A new math curriculum developed by the Carnegie Foundation is called Quantway 1 and Quantway 2.  The curriculum compresses remedial and college level content into one year.  BUT the approach is totally different.   It uses real-world scenarios to engage students, asking them to apply math formulas to calculating the dosage of a baby’s medication, or analyzing the racial disparities in prison populations.  The students are required to work in groups to eliminate the feeling of isolation for students who see themselves as poor in math.  Think of it as a whole course in word problems instead of the typical approach of one separate unit.   The second year of the curriculum is called Statway. The emphasis there is on using statistics.   Student pass rates are 3-4 times higher than in standard remedial courses. In the 2016-17 school year 69 institutions of higher learning have adopted the program.  Hardly a drop in the ocean of higher ed programs but it is a start.
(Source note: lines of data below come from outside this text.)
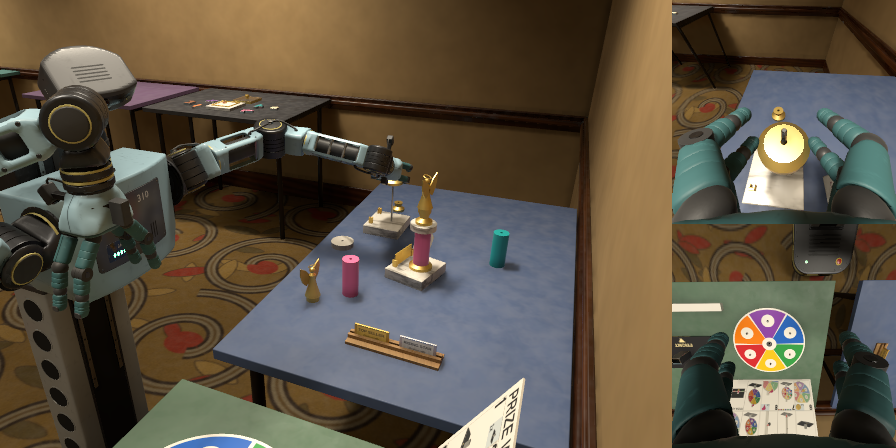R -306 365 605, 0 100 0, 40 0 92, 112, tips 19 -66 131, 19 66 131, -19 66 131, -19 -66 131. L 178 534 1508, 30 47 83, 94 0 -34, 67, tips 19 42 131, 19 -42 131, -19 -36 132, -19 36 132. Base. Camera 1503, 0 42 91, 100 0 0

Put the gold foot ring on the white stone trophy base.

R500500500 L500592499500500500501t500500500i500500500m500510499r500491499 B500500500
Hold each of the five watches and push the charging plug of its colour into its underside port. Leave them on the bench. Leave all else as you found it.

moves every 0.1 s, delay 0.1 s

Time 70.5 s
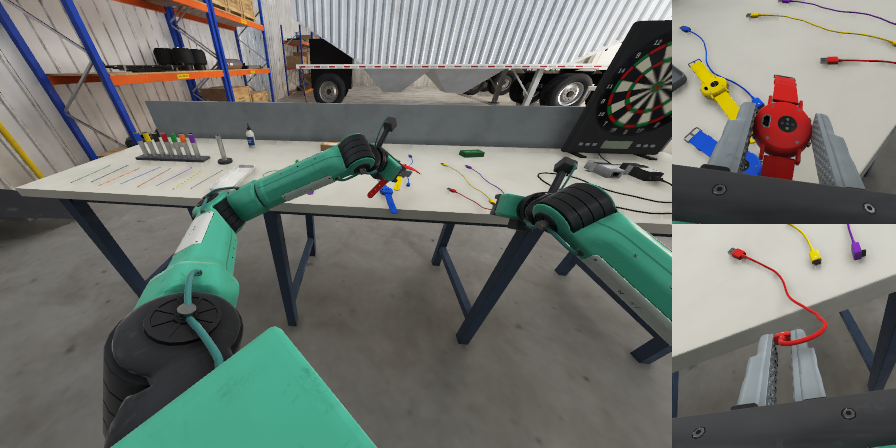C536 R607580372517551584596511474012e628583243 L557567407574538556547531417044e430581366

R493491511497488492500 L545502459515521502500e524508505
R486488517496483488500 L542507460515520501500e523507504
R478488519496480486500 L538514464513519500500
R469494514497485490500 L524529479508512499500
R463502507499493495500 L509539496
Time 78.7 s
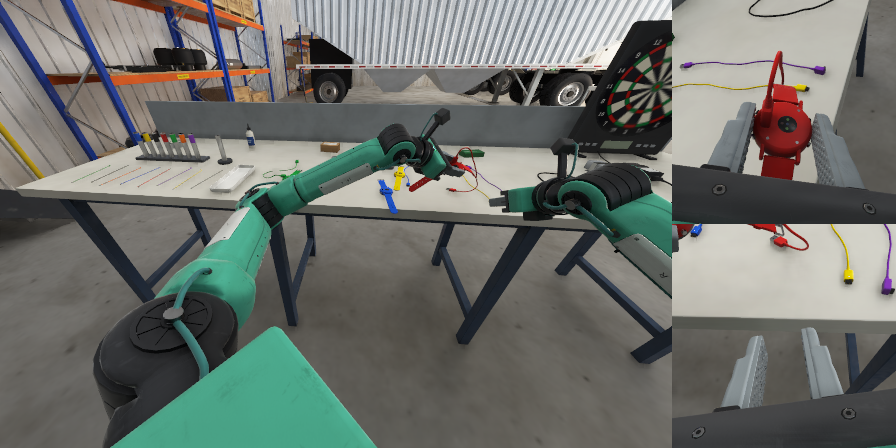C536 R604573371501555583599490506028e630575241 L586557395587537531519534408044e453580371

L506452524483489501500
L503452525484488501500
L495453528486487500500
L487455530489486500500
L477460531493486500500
We are like mice running on a wheel.  Elementary students are taught by teachers who can barely do the math themselves.  Secondary education students are taught math that is a funnel to a higher level of math that is not meaningful to them and they have little to no use for in their lives.  These students move on to post-secondary ed to discover they are not prepared and must be remediated.   They lose out and our economy loses out because they are not getting the math understanding and literacy that they need.  Stop the world, we need to get off.  We have a math problem and it keeps getting worse.